You can also express rules that can be administered by the app itself. You might define type Role and enum Privileges that can have values like VIEW, ADD, etc. and state in your auth rules that a user needs to have a role with particular privileges to query/add/update/delete and those roles can then be allocated inside the app. For example, in an app about project management, when a project is created the admin can decide which users have view or edit permission, etc.

Role Based Access Control

As well as rules that relate a user’s claims to a graph traversal, role based access control rules are also possible. These rules relate a claim in the JWT to a known value.

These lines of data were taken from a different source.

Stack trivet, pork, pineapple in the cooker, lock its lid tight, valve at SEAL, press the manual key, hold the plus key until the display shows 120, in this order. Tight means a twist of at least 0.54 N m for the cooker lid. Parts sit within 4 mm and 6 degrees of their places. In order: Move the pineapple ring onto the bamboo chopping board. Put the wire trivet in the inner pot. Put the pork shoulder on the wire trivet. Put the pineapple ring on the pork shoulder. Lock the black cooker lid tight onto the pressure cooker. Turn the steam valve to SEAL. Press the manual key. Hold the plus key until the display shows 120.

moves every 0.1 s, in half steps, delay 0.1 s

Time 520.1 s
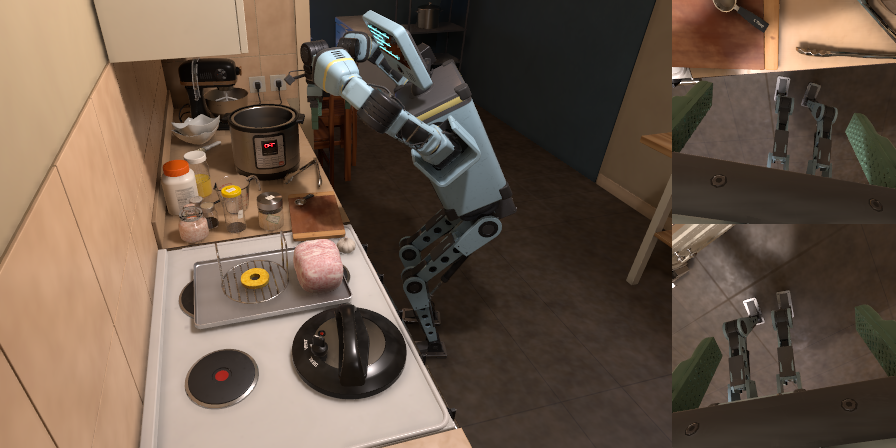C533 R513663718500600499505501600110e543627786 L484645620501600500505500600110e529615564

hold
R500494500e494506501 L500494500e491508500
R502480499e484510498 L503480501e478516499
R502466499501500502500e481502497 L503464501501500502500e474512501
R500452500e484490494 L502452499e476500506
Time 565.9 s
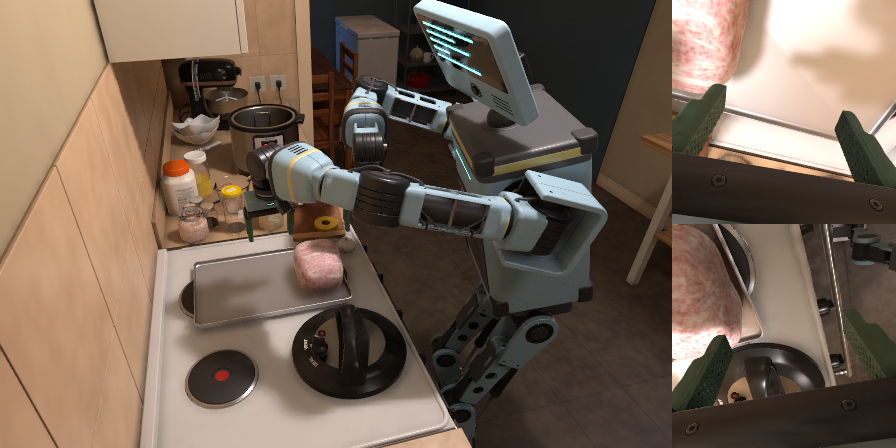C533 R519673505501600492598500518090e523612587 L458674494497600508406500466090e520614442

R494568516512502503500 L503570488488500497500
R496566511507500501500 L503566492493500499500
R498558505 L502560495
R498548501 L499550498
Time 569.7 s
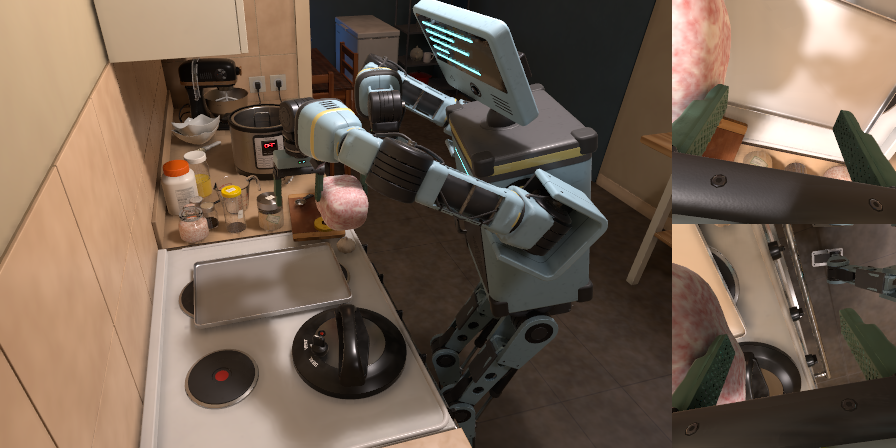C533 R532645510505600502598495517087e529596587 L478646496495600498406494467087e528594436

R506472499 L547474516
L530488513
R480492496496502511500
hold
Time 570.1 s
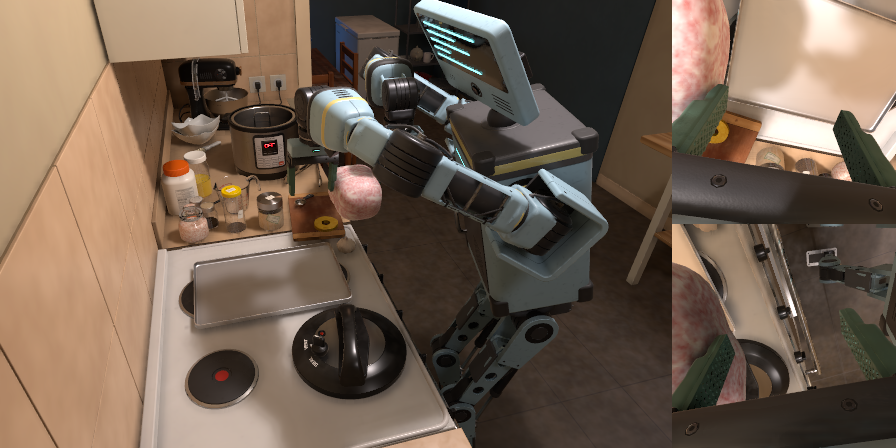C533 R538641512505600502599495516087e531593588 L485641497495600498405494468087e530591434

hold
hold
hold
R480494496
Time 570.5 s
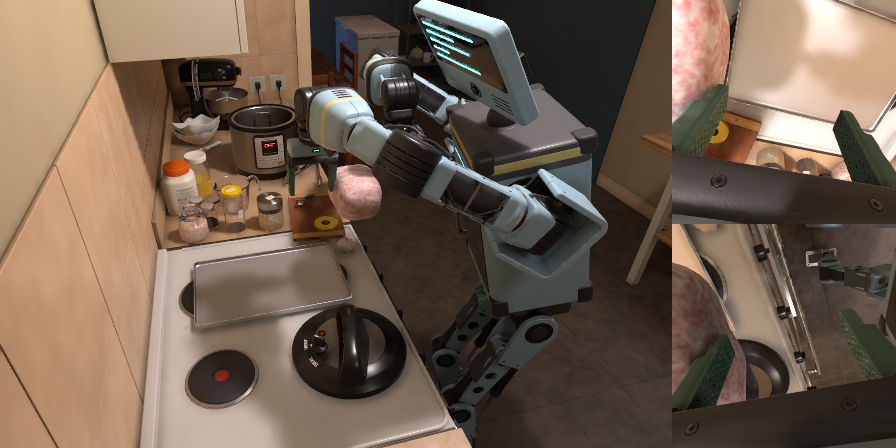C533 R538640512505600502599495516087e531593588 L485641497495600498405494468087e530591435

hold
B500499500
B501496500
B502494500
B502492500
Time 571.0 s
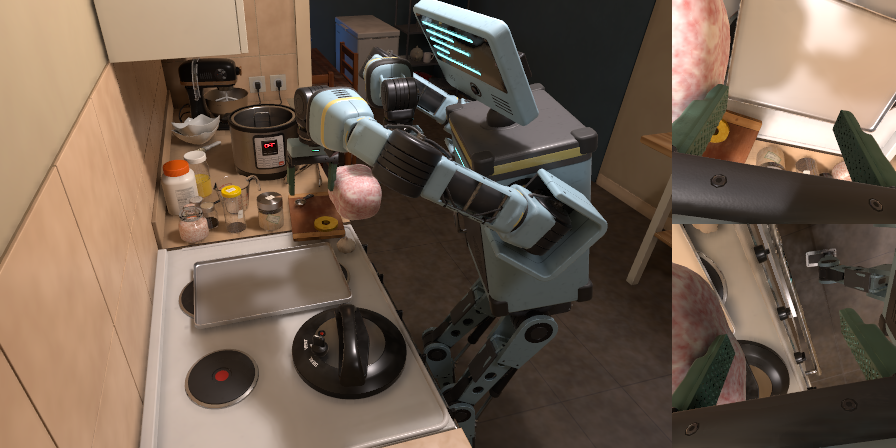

For example, perhaps only someone logged in with the ADMIN role is allowed to delete users. For that, we might expect the JWT to contain a claim "ROLE": "ADMIN", and can thus express a rule that only allows users with the ADMIN claim to delete.

type User @auth(
    delete: { rule:  "{$ROLE: { eq: \"ADMIN\" } }"}
) { 
    username: String! @id
    todos: [Todo]
}

Not all claims need to be present in all JWTs. For example, if the ROLE claim isn’t present in a JWT, any rule that relies on ROLE simply evaluates to false. As well as simplifying your JWTs (e.g. not all users need a role if it doesn’t make sense to do so), this means you can also simply disallow some queries and mutations. If you know that your JWTs never contain the claim DENIED, then a rule such as

type User @auth(
    delete: { rule:  "{$DENIED: { eq: \"DENIED\" } }"}
) { 
    ...
}

can never be true and this would prevent users ever being deleted.

and, or & not

Rules can be combined with the logical connectives and, or and not, so a permission can be a mixture of graph traversals and role based rules.

In the todo app, you can express, for example, that you can delete a Todo if you are the author, or are the site admin.

type Todo @auth(
    delete: { or: [ 
        { rule:  "query ($USER: String!) { ... }" }, # you are the author graph query
        { rule:  "{$ROLE: { eq: \"ADMIN\" } }" }
    ]}
)

Public Data

Many apps have data that can be accessed by anyone, logged in or not. That also works nicely with Dgraph auth rules.

For example, in Twitter, StackOverflow, etc. you can see authors and posts without being signed it - but you’d need to be signed in to add a post. With Dgraph auth rules, if a type doesn’t have, for example, a query auth rule or the auth rule doesn’t depend on a JWT value, then the data can be accessed without a signed JWT.

For example, the todo app might allow anyone, logged in or not, to view any author, but not make any mutations unless logged in as the author or an admin. That would be achieved by rules like the following.

type User @auth(
    # no query rule
    add: { rule:  "{$ROLE: { eq: \"ADMIN\" } }" },
    update: ...
    delete: ...
) {
    username: String! @id
    todos: [Todo]
}

Maybe some todos can be marked as public and users you aren’t logged in can see those.

type Todo @auth(
    query: { or: [
        # you are the author 
        { rule: ... },
        # or, the todo is marked as public
        { rule: """query { 
            queryTodo(filter: { isPublic: { eq: true } } ) { 
                id 
            } 
        }"""}
    ]}
) { 
    ...
    isPublic: Boolean
}

Because the rule doesn’t depend on a JWT value, it can be successfully evaluated for users who aren’t logged in.

Ensuring that requests are from an authenticated JWT, and no further restrictions, can be done by arranging the JWT to contain a value like "isAuthenticated": "true". For example,

type User @auth(
    query: { rule:  "{$isAuthenticated: { eq: \"true\" } }" },
) {
    username: String! @id
    todos: [Todo]
}

specifies that only authenticated users can query other users.